Congress and CMS has given States enormous flexibility during the past five years but most States have not taken advantage of the options.

Why has the change been so slow?  State legislatures and Governors seem to be very beholden to the nursing home industry, which definitely knows how to play the political process much better than elderly and disabled advocates.

Until the political pressure from the people with disabilities – regardless of age- increases, the nursing home industry will prevail.  Let’s look at how your State did in FY 2009 with its Medicaid Long-Term Care expenditures for older and younger Americans with Disabilities:

Some States have consistently done very poorly and have been consistently below the national average.  Some States conversely been consistently above the national average.  Some States seem ripe for class action Olmstead litigation.

What sanctions are CMS and OCR planning for those States that have both lengthy waiting lists for community-based services and spend disproportionately on nursing homes?

In the listing below, the first number is the percentage spent on nursing home services.  The second number is the percentage spent on community-based services.

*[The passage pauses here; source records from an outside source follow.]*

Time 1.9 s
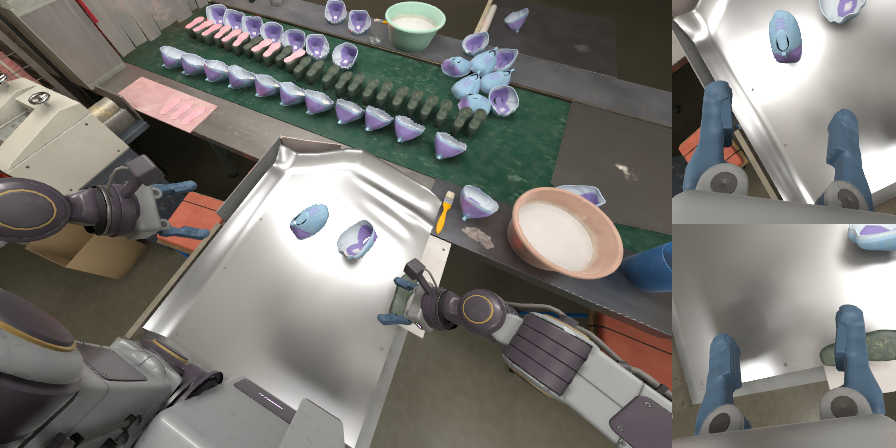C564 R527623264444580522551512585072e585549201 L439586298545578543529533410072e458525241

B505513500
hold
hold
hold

National …………………66.2% ………… 33.8%

Alabama ………………….85.1%  …………14.9%  

Alaska …………………. 44.3% ………….55.7%

Arizona ………………… 78.6%…………..21.4% *

Arkansas………………… 71.0 …………..29.0

California………………. 44.9 …………..55.1*

Colorado………………… 56.4……………43.6

Connecticut……………….75.7……………24.3

Delaware………………….87.5……………12.5

D. C……………………..54.4……………45.6

Florida…………………..79.5……………20.5

Georgia…………………..74.0……………26.0

Hawaii……………………80.8……………19.2*                    

Idaho…………………….56.7……………43.3

Illinois………………….80.2 …………..19.8

Indiana…………………..83.8 …………..16.2

Iowa……………………..70.4 …………..29.6

Kansas……………………60.6……………39.4

Kentucky………………….80.7 …………..19.3

Louisiana…………………67.5……………32.5

Maine…………………….75.5 …………..24.5

Maryland………………… 85.1……………14.9

Massachusetts…………..64.1……………35.9*

Michigan………………….78.5……………21.5

Minnesota…………………42.5……………57.5*

Mississippi……………….84.2……………15.8

Missouri………………….66.3 …………..33.7

Montana…………………..66.1……………33.9

Nebraska………………….75.1……………24.9

Nevada……………………65.9 …………..34.1

New Hampshire……………..82.3……………17.7

New Jersey………………..78.8……………21.2

New Mexico………………..31.2……………68.8

New York …………………61.9……………38.1*

North Carolina…………….57.2……………42.8

North Dakota…………….. 89.8……………10.2

Ohio……………………..75.9 …………..24.1

Oklahoma………………… 67.6……………32.4

Oregon………………….. 43.8……………56.2

Pennsylvania…………….. 82.1……………17.9

Rhode Island…………….. 95.6…………….4.4*

South Carolina…………… 72.1……………27.9

South Dakota…………….. 86.0……………14.0

Tennessee……………….. 91.1…………….8.9*

Texas…………………….55.5……………44.5*

Utah……………………..80.4……………19.6

Vermont…………………..67.5……………32.5*  

Virginia………………….64.9……………35.1

Washington ……………….38.0 …………..62.0

West Virginia……………. 74.5……………25.5

Wisconsin ………………. 74.0 …………. 26.0*

Wyoming ………………….76.6……………23.4

* Data may not include certain LTC expenditures with managed care or 115 waiver data not available.